第12話-初めての洗濯3

魔法の軌跡が見えない美琴でも見えるよう、魔法に色を付け“可視化”する。


こっちの世界じゃ見れないものだし、オバケに興味がある美琴だったら喜ぶと思ったのだ。

「ふぉぉお。これはなに!??」


案の定、美琴は目を輝かせていて俺は小さく笑う。機嫌が戻ったみたいで良かった。


『オバケは色々できる。特に俺は長く生きてるから、もっと色々できる。』


正確には俺が異世界出身で、長年いろんな魔物やら人間やらを喰らってスキルを吸収してきたから使えるわけだが、美琴が知るには血生臭い話だ。


折角、こんな平和な世界に住んでいるんだ。言わなくて良い事は言わない。俺はオバケのままで十分だ。


「色々って、何が出来るの?」

『そうだな。たとえば……。』

魔法一覧のウインドウは俺の意思で勝手にスクロールされ、魔法を選択しながら細かな設定がなされていく。片手を掲げると野球ボールくらいの風の球体が発生した。

『見てて?』

それを床に落とすと球体の中に洗剤の粉が吸い寄せられていく。指をひょいひょいと動かせば、球体もまた移動して、溢れた洗剤はほぼ吸い取った。

「わぁ!可愛い!丸い掃除機みたいね。」

『面白いだろ?』

球体を美琴の足の上に持っていくと、そこに溢れた洗剤も吸い取っていく。

「ふふっ擽ったい。」

『美琴も綺麗になった。箱を起こして床に置いてくれる?』

「……これでいい?」

『うんうん。』


空になった箱の上に球体を持ってくると、両手で球体の大きさほどの輪を作り、ぐっと拡げるように離すと、粉洗剤をぎゅうぎゅうに詰め込んでいた風の球体も大きくなっていく。

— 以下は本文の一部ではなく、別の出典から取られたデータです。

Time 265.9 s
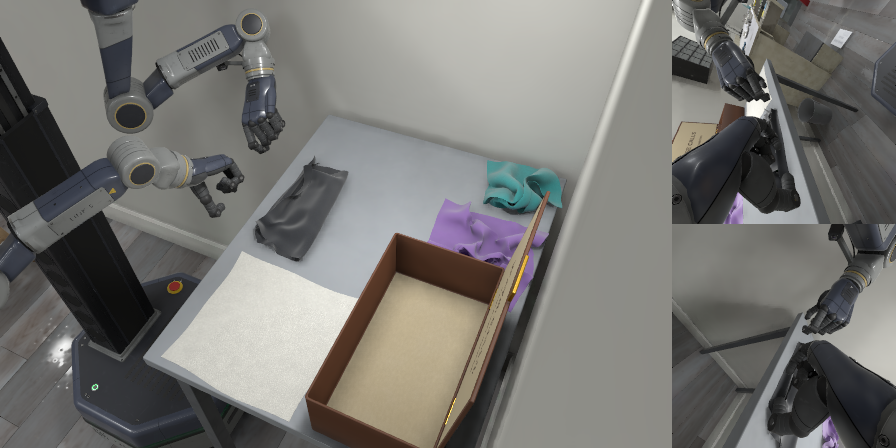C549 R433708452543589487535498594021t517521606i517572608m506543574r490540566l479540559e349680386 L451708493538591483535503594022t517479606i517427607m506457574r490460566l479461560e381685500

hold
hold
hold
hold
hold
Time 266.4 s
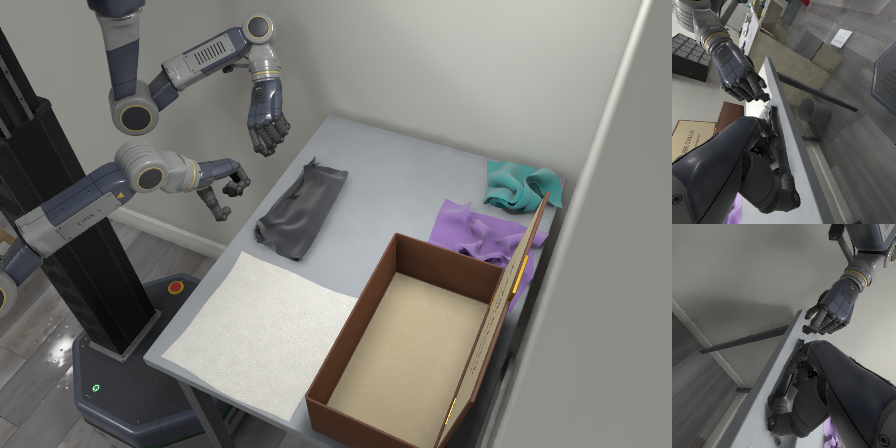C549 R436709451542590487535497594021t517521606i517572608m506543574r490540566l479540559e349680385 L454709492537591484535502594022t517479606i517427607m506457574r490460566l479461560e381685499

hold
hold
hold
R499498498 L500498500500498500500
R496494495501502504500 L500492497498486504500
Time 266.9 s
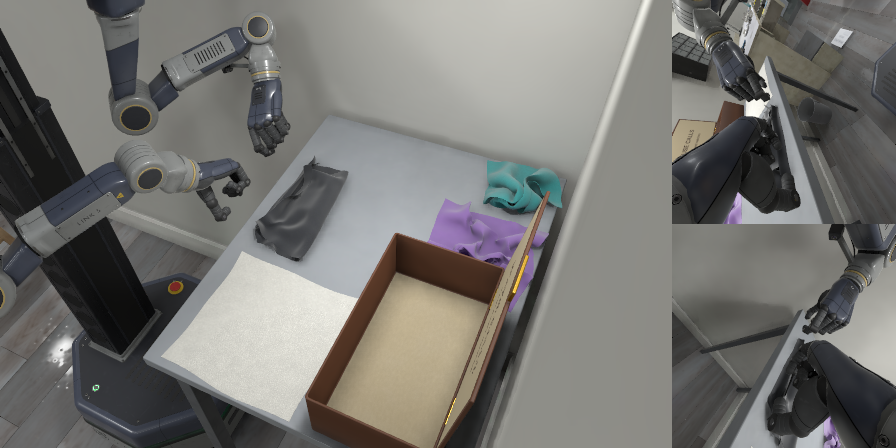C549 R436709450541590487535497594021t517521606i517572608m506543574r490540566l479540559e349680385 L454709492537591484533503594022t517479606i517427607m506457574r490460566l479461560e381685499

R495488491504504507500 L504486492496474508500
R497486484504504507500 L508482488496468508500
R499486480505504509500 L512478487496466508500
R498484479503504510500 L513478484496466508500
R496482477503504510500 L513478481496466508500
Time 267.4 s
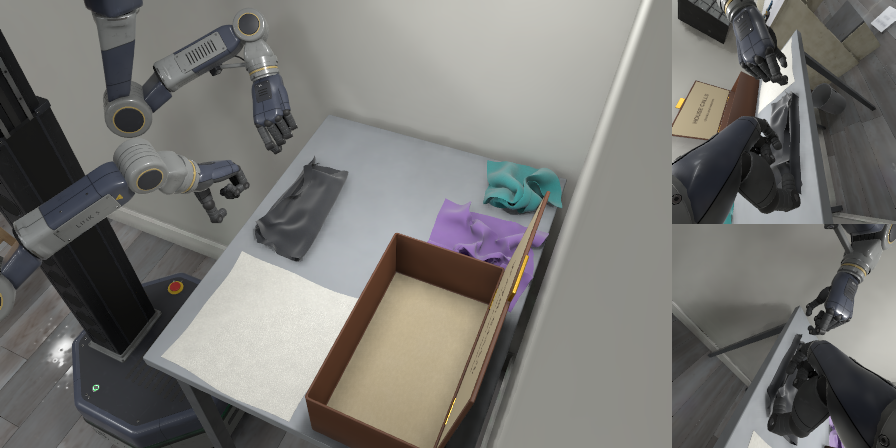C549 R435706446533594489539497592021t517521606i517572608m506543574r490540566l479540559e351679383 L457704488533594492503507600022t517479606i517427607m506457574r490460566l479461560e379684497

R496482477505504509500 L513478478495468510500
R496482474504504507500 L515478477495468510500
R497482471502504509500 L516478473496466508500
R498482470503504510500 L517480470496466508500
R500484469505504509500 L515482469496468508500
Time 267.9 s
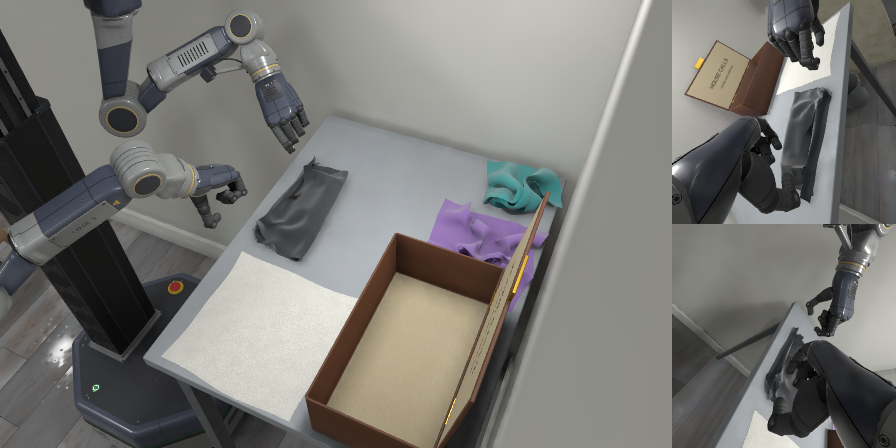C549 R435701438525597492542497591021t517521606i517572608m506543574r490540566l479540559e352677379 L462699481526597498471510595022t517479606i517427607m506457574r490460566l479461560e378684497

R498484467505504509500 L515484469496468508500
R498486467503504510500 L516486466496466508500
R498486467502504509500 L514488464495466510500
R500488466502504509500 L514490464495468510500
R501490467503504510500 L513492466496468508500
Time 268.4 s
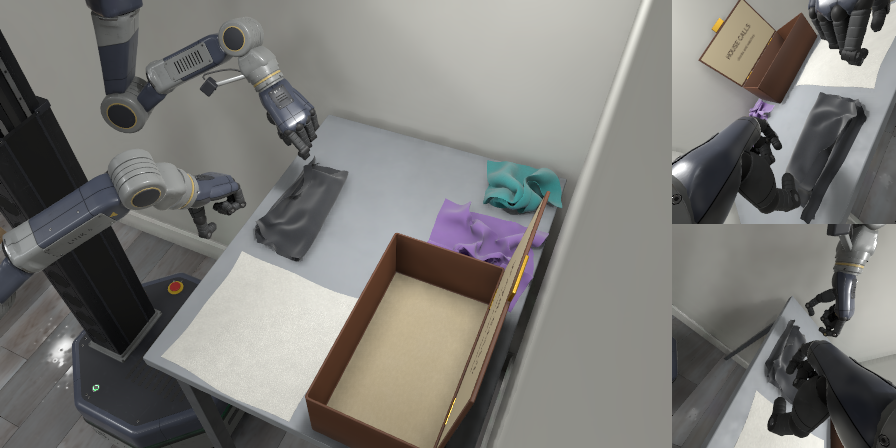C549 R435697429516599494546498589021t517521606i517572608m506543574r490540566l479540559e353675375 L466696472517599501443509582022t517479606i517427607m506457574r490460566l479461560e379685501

不純物を風を使って取り除いていき、洗剤のみをサラサラと箱に戻していく。

こんな魔法の使い方をしたのは初めてだ。本来なら風魔法は切り裂くか薙ぎ倒すものだから。 

誰も傷つけない魔法の使い方か。これはこれで面白いな。


最後の一粒まで箱に戻すと息を呑んで見つめていた琴音がパチパチと拍手する。

「濯ちゃん!すごい!見て、元通りだわ。ありがとう。」

嬉しそうに俺に箱を見せながらそう言うと、俺の分身体の黒い影の頭の部分を撫でようとしてスカッと宙を掻く。

『あ……あぁ、すまん。この姿は触れないんだ。』

「そうなの?オバケはやっぱり触れないのね。」

残念そうな美琴を見つめる。

俺も……褒められたい、なんて年甲斐も無く思ってしまう。どうせなら本体に触れて欲しい。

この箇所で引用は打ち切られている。